The schemas will look slightly different from what you are used to seeing on meta.wikimedia.org. The old eventlogging backend system wrapped all on wiki schemas with the EventCapsule schema. Event Platform has some required fields. The EventCapsule and the required Event Platform fields are now included directly in migrated schemas.

If you need to make schema changes, you will now do so in the schemas/event/secondary repository. You can read more about how to do this at Event_Platform/Schemas#Modifying_schemas and Event_Platform/Instrumentation_How_To#Evolving.

Automatically augmented event data

See: Event_Platform/Schemas/Guidelines#Automatically_populated_fields.

Backend

Events are now POSTed to an EventGate instance instead of using a URL encoded GET query parameter. This means that browser clients that don't support JavaScript will not be able to send events.

Frontend

The main producer of this legacy data is the MediaWiki EventLogging extension. This extension has been modified to be able to produce the legacy data to EventGate via a config switch.

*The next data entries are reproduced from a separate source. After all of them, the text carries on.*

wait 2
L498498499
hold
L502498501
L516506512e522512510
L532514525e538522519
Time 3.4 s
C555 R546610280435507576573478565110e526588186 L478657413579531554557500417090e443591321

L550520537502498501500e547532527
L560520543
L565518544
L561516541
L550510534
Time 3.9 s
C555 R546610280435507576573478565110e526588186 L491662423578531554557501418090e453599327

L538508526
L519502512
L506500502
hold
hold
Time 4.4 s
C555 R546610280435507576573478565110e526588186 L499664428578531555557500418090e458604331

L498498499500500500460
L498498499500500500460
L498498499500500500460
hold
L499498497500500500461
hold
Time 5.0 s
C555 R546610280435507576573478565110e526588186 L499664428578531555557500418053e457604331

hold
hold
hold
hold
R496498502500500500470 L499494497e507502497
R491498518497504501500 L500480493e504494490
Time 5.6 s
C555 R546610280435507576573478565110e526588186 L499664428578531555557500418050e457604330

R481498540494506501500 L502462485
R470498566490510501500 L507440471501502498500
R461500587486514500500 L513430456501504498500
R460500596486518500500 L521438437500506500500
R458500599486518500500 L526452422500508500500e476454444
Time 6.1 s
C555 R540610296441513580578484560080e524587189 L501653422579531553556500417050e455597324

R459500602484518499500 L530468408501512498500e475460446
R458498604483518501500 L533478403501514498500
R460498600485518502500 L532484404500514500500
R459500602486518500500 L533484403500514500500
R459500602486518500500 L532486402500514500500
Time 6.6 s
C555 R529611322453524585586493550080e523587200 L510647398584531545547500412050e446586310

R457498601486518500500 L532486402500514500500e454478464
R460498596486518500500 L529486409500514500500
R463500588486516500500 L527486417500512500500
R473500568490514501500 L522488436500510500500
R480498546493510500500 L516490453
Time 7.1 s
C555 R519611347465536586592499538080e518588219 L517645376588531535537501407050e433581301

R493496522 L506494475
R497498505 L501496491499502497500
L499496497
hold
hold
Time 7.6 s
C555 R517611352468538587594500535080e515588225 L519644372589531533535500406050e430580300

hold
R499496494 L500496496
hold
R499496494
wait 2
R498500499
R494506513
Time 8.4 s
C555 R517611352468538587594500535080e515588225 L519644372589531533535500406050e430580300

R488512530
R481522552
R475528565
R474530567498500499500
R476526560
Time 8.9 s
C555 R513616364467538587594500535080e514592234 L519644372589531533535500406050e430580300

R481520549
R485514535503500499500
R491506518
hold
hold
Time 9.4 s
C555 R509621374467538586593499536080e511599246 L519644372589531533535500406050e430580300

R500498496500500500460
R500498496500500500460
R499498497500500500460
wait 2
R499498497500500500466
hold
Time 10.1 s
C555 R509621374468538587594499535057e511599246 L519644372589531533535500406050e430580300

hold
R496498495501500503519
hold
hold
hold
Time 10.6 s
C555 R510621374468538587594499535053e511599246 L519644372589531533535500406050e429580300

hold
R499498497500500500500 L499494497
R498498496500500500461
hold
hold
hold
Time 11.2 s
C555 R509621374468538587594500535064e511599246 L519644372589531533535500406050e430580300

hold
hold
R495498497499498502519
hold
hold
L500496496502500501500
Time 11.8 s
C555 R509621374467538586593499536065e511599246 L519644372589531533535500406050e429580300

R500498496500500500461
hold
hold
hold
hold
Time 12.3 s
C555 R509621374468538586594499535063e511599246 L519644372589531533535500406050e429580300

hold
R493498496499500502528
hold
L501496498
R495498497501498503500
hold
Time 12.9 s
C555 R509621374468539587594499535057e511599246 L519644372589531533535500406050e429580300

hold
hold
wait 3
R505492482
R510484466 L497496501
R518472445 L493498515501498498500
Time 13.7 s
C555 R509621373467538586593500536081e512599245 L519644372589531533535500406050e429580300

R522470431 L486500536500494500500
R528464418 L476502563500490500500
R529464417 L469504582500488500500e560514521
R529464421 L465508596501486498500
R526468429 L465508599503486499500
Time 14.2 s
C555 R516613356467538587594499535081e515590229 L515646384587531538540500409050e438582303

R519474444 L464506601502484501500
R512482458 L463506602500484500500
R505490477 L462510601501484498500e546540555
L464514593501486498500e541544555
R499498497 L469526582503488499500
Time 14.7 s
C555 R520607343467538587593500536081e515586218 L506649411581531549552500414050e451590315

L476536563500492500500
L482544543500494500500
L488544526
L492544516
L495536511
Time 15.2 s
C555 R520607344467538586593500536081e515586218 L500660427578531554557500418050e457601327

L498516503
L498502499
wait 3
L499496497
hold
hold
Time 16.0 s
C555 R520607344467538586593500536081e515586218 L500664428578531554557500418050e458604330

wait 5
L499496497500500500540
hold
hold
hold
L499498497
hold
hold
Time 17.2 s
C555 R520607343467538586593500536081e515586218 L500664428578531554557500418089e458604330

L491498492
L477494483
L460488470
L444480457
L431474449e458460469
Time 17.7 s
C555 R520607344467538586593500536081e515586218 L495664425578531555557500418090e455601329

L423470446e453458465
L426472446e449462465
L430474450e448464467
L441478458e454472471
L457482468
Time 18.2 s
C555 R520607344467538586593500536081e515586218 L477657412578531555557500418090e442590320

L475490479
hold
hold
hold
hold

The engineers doing this migration will not modify any frontend instrumentation code. If you'd like your instrumentation to fully move to Event Platform, you'll need to create new schemas and instrumentation code that calls the mw.eventLog.submit() function, rather than the now deprecated mw.eventLog.logEvent() function. However, this will result in a totally new event stream and Hive table, i.e. a brand new instrumentation stream. This is not required of any legacy EventLogging event streams, but it is nice if you want to do this. :)